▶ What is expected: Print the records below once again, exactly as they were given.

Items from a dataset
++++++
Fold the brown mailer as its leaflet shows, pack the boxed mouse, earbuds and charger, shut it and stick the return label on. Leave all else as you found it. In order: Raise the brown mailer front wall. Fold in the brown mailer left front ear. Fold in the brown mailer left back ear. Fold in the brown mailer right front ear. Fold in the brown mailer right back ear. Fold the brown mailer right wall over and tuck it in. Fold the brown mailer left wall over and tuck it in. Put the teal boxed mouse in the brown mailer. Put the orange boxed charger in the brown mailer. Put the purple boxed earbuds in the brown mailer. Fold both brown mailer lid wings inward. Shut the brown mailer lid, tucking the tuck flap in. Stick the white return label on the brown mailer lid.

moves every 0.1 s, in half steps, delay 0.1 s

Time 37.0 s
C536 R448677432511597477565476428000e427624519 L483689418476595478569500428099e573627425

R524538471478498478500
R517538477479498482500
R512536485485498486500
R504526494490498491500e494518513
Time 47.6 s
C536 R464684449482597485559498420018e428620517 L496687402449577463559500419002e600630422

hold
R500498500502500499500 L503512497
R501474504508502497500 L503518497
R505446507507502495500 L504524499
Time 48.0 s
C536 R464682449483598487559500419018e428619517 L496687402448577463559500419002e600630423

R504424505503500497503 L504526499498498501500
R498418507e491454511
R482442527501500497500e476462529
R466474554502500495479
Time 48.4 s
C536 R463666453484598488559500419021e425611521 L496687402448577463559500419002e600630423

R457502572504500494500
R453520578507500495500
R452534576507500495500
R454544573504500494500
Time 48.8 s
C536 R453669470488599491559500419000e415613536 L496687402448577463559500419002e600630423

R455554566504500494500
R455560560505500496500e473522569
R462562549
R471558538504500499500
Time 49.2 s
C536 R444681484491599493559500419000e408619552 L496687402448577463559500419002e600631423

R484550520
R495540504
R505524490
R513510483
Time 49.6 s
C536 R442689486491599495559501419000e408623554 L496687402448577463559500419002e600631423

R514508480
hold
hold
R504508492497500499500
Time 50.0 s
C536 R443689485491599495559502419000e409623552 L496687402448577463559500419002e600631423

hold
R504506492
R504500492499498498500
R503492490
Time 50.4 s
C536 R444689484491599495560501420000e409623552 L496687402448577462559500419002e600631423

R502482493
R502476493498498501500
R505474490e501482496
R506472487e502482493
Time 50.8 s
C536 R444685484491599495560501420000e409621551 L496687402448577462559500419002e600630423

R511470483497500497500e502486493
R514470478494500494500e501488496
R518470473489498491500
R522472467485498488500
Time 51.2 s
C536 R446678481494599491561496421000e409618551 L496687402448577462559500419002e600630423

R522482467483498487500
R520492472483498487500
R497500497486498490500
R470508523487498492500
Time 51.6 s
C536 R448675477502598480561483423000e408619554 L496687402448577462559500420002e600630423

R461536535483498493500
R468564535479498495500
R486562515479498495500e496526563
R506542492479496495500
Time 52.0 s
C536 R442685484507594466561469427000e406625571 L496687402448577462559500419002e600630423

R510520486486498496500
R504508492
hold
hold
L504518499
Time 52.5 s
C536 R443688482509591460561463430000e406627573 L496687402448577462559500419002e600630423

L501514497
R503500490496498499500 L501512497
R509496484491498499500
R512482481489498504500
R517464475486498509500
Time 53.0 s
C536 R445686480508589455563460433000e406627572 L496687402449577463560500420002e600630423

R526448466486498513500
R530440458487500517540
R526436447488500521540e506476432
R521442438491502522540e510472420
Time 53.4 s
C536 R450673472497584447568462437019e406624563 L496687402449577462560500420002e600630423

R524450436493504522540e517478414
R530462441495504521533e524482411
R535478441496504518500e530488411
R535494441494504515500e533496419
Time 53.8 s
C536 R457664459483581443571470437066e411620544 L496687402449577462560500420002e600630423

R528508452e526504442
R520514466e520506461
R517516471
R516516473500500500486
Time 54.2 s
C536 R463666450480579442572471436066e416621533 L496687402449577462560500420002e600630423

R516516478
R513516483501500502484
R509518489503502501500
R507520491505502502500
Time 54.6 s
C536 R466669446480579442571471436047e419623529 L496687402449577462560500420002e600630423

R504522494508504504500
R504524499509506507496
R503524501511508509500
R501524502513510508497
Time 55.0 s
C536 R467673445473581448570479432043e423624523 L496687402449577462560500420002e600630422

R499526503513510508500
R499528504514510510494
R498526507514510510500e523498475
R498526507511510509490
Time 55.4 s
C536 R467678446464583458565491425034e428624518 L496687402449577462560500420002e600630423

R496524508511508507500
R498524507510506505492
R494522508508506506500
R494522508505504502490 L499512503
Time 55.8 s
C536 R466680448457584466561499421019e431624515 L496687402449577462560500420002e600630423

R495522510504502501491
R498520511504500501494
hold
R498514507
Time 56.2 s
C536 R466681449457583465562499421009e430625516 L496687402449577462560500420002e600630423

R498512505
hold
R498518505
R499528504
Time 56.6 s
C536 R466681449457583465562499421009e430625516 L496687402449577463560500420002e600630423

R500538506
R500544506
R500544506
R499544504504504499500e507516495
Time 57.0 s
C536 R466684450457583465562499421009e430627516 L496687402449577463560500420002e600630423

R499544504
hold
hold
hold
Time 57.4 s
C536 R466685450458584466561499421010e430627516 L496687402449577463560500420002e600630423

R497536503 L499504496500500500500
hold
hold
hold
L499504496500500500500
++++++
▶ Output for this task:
Fold the brown mailer as its leaflet shows, pack the boxed mouse, earbuds and charger, shut it and stick the return label on. Leave all else as you found it. In order: Raise the brown mailer front wall. Fold in the brown mailer left front ear. Fold in the brown mailer left back ear. Fold in the brown mailer right front ear. Fold in the brown mailer right back ear. Fold the brown mailer right wall over and tuck it in. Fold the brown mailer left wall over and tuck it in. Put the teal boxed mouse in the brown mailer. Put the orange boxed charger in the brown mailer. Put the purple boxed earbuds in the brown mailer. Fold both brown mailer lid wings inward. Shut the brown mailer lid, tucking the tuck flap in. Stick the white return label on the brown mailer lid.

moves every 0.1 s, in half steps, delay 0.1 s

Time 37.0 s
C536 R448677432511597477565476428000e427624519 L483689418476595478569500428099e573627425

R524538471478498478500
R517538477479498482500
R512536485485498486500
R504526494490498491500e494518513
Time 47.6 s
C536 R464684449482597485559498420018e428620517 L496687402449577463559500419002e600630422

hold
R500498500502500499500 L503512497
R501474504508502497500 L503518497
R505446507507502495500 L504524499
Time 48.0 s
C536 R464682449483598487559500419018e428619517 L496687402448577463559500419002e600630423

R504424505503500497503 L504526499498498501500
R498418507e491454511
R482442527501500497500e476462529
R466474554502500495479
Time 48.4 s
C536 R463666453484598488559500419021e425611521 L496687402448577463559500419002e600630423

R457502572504500494500
R453520578507500495500
R452534576507500495500
R454544573504500494500
Time 48.8 s
C536 R453669470488599491559500419000e415613536 L496687402448577463559500419002e600630423

R455554566504500494500
R455560560505500496500e473522569
R462562549
R471558538504500499500
Time 49.2 s
C536 R444681484491599493559500419000e408619552 L496687402448577463559500419002e600631423

R484550520
R495540504
R505524490
R513510483
Time 49.6 s
C536 R442689486491599495559501419000e408623554 L496687402448577463559500419002e600631423

R514508480
hold
hold
R504508492497500499500
Time 50.0 s
C536 R443689485491599495559502419000e409623552 L496687402448577463559500419002e600631423

hold
R504506492
R504500492499498498500
R503492490
Time 50.4 s
C536 R444689484491599495560501420000e409623552 L496687402448577462559500419002e600631423

R502482493
R502476493498498501500
R505474490e501482496
R506472487e502482493
Time 50.8 s
C536 R444685484491599495560501420000e409621551 L496687402448577462559500419002e600630423

R511470483497500497500e502486493
R514470478494500494500e501488496
R518470473489498491500
R522472467485498488500
Time 51.2 s
C536 R446678481494599491561496421000e409618551 L496687402448577462559500419002e600630423

R522482467483498487500
R520492472483498487500
R497500497486498490500
R470508523487498492500
Time 51.6 s
C536 R448675477502598480561483423000e408619554 L496687402448577462559500420002e600630423

R461536535483498493500
R468564535479498495500
R486562515479498495500e496526563
R506542492479496495500
Time 52.0 s
C536 R442685484507594466561469427000e406625571 L496687402448577462559500419002e600630423

R510520486486498496500
R504508492
hold
hold
L504518499
Time 52.5 s
C536 R443688482509591460561463430000e406627573 L496687402448577462559500419002e600630423

L501514497
R503500490496498499500 L501512497
R509496484491498499500
R512482481489498504500
R517464475486498509500
Time 53.0 s
C536 R445686480508589455563460433000e406627572 L496687402449577463560500420002e600630423

R526448466486498513500
R530440458487500517540
R526436447488500521540e506476432
R521442438491502522540e510472420
Time 53.4 s
C536 R450673472497584447568462437019e406624563 L496687402449577462560500420002e600630423

R524450436493504522540e517478414
R530462441495504521533e524482411
R535478441496504518500e530488411
R535494441494504515500e533496419
Time 53.8 s
C536 R457664459483581443571470437066e411620544 L496687402449577462560500420002e600630423

R528508452e526504442
R520514466e520506461
R517516471
R516516473500500500486
Time 54.2 s
C536 R463666450480579442572471436066e416621533 L496687402449577462560500420002e600630423

R516516478
R513516483501500502484
R509518489503502501500
R507520491505502502500
Time 54.6 s
C536 R466669446480579442571471436047e419623529 L496687402449577462560500420002e600630423

R504522494508504504500
R504524499509506507496
R503524501511508509500
R501524502513510508497
Time 55.0 s
C536 R467673445473581448570479432043e423624523 L496687402449577462560500420002e600630422

R499526503513510508500
R499528504514510510494
R498526507514510510500e523498475
R498526507511510509490
Time 55.4 s
C536 R467678446464583458565491425034e428624518 L496687402449577462560500420002e600630423

R496524508511508507500
R498524507510506505492
R494522508508506506500
R494522508505504502490 L499512503
Time 55.8 s
C536 R466680448457584466561499421019e431624515 L496687402449577462560500420002e600630423

R495522510504502501491
R498520511504500501494
hold
R498514507
Time 56.2 s
C536 R466681449457583465562499421009e430625516 L496687402449577462560500420002e600630423

R498512505
hold
R498518505
R499528504
Time 56.6 s
C536 R466681449457583465562499421009e430625516 L496687402449577463560500420002e600630423

R500538506
R500544506
R500544506
R499544504504504499500e507516495
Time 57.0 s
C536 R466684450457583465562499421009e430627516 L496687402449577463560500420002e600630423

R499544504
hold
hold
hold
Time 57.4 s
C536 R466685450458584466561499421010e430627516 L496687402449577463560500420002e600630423

R497536503 L499504496500500500500
hold
hold
hold
L499504496500500500500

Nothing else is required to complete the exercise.